Chionodes occidentella

Scientific classification
- Kingdom: Animalia
- Phylum: Arthropoda
- Clade: Pancrustacea
- Class: Insecta
- Order: Lepidoptera
- Family: Gelechiidae
- Genus: Chionodes
- Species: C. occidentella
- Binomial name: Chionodes occidentella (Chambers, 1875)
- Synonyms: Gelechia occidentella Chambers, 1875 ; Gelechia vanduzeei Keifer, 1935 ;

= Chionodes occidentella =

- Authority: (Chambers, 1875)

Species of moth

Chionodes occidentella is a moth in the family Gelechiidae. It is found in North America, where it has been recorded from British Columbia to California and Arizona.

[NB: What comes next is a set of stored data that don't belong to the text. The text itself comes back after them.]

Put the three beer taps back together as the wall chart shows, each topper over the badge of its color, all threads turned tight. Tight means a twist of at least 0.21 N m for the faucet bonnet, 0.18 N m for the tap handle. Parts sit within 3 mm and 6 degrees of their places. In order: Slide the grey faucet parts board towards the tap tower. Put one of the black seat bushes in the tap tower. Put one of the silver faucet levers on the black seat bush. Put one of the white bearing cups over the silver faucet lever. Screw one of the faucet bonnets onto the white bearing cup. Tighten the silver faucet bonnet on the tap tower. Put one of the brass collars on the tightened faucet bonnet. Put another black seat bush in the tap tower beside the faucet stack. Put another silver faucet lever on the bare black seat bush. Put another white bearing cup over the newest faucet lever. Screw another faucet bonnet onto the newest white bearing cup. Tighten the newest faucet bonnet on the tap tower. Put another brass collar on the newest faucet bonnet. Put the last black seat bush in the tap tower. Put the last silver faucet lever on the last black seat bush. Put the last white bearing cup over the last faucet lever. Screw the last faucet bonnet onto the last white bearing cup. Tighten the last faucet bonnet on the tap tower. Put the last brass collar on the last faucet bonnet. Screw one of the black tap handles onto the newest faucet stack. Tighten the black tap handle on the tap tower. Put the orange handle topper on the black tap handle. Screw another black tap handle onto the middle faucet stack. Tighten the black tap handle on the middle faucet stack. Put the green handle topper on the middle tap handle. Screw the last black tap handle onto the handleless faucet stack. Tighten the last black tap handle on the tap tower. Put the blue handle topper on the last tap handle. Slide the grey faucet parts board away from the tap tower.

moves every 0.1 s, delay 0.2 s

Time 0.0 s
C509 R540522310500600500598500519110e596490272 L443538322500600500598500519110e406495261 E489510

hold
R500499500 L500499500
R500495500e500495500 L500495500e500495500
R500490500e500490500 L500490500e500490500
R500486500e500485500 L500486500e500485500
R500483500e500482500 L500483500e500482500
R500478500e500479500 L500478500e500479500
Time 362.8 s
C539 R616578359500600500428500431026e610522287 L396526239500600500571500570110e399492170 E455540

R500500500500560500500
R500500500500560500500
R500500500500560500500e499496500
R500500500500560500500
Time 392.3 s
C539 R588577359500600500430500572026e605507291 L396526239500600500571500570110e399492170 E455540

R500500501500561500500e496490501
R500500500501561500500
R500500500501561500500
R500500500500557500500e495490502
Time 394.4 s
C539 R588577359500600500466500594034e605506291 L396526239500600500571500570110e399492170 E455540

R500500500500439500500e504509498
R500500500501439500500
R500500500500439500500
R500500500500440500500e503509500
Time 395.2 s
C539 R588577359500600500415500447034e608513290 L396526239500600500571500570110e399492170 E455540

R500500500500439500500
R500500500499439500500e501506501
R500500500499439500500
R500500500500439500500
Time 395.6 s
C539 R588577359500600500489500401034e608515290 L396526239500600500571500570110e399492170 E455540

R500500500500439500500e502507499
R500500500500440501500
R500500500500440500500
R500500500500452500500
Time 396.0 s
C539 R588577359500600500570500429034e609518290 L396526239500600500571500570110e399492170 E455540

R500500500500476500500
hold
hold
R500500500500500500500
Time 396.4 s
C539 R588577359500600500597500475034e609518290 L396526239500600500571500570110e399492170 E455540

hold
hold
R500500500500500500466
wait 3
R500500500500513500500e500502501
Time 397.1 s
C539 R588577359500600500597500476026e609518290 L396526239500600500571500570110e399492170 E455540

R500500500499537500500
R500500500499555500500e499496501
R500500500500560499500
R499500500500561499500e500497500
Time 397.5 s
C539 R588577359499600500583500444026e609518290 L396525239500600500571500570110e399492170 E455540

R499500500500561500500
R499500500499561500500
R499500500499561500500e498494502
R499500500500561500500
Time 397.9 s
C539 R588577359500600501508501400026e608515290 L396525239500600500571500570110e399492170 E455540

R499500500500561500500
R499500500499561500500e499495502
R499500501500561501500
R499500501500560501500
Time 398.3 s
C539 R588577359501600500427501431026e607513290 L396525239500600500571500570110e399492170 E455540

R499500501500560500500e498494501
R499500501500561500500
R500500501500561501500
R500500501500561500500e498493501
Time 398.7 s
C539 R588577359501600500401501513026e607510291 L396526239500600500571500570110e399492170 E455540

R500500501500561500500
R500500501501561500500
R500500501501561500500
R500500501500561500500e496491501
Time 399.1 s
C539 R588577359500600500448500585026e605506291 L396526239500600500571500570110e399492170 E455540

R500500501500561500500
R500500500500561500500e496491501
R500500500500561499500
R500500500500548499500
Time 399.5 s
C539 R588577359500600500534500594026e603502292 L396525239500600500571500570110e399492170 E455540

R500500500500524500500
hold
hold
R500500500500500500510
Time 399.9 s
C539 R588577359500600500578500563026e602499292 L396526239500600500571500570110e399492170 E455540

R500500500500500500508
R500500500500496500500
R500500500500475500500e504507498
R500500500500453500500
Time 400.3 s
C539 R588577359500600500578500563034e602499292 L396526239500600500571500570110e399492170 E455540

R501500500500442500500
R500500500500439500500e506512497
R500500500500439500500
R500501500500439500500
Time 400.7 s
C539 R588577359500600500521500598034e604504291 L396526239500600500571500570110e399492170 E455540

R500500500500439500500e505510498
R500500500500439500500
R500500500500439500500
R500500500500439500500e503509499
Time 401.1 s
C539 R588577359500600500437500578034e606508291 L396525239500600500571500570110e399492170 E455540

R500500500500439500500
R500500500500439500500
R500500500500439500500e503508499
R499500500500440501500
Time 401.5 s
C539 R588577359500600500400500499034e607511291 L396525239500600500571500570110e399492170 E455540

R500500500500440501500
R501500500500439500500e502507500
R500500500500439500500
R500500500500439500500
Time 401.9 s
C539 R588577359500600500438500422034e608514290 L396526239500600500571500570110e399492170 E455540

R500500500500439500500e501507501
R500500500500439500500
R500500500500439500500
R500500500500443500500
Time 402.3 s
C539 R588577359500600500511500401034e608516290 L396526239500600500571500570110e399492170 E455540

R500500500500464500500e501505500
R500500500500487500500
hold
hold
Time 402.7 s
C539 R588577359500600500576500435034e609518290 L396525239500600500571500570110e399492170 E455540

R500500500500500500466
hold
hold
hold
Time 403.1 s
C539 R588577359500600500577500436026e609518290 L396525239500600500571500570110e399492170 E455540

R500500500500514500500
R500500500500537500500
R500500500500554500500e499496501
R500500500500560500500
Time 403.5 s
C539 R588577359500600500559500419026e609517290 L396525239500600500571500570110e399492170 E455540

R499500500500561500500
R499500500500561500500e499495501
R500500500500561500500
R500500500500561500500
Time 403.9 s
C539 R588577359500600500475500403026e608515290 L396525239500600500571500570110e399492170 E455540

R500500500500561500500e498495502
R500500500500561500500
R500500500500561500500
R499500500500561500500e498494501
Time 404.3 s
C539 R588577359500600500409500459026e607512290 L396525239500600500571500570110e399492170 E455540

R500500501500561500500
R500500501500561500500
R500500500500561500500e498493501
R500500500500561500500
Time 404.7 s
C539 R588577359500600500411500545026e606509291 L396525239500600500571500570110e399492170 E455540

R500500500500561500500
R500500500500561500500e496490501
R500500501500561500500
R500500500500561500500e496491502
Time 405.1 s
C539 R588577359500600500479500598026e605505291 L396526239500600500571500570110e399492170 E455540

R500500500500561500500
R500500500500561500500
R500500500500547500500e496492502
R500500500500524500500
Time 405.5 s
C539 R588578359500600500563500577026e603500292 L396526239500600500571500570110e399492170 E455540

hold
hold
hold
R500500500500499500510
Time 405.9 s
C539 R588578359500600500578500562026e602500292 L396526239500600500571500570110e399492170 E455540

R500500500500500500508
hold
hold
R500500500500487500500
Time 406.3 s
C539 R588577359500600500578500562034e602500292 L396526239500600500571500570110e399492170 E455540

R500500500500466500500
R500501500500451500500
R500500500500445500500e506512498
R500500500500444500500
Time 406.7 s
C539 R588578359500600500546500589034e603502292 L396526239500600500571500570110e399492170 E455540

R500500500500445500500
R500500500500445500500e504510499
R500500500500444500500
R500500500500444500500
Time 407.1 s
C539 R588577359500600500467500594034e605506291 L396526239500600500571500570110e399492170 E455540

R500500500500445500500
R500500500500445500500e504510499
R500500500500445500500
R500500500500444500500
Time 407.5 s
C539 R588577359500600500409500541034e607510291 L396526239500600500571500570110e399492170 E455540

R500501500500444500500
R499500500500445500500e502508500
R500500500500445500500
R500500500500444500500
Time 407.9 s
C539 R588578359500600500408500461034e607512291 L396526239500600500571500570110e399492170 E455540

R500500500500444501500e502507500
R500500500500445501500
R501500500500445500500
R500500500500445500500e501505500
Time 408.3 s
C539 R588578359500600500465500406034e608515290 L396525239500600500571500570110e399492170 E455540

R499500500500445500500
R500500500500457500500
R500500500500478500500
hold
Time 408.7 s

The wingspan is 18-19.5 mm. The forewings are clothed with brown and ochreous, in about equal proportions. The costal basal portion is ochreous, passing into greyish-ochreous and brown on the dorsal margin, the extreme base of the costa is dark brown, the costal part of the middle of the wing is dark brown, while, on the dorsal margin, it is pale brown, and in this brown portion on the disc before the middle, are two small oblique velvety-brown streaks. Just before the cilia is a curved ochreous fascia, concave towards the base, distinct on both margins, but indistinct in the middle from the intermixture of brown scales. The apex, behind the fascia, is brown.

The larvae feed on Quercus agrifolia, Quercus douglasii, Ceanothus thyrsiflorus, Ceanothus sorediatus, Cercocarpus betuloides and Arctostaphylos patula.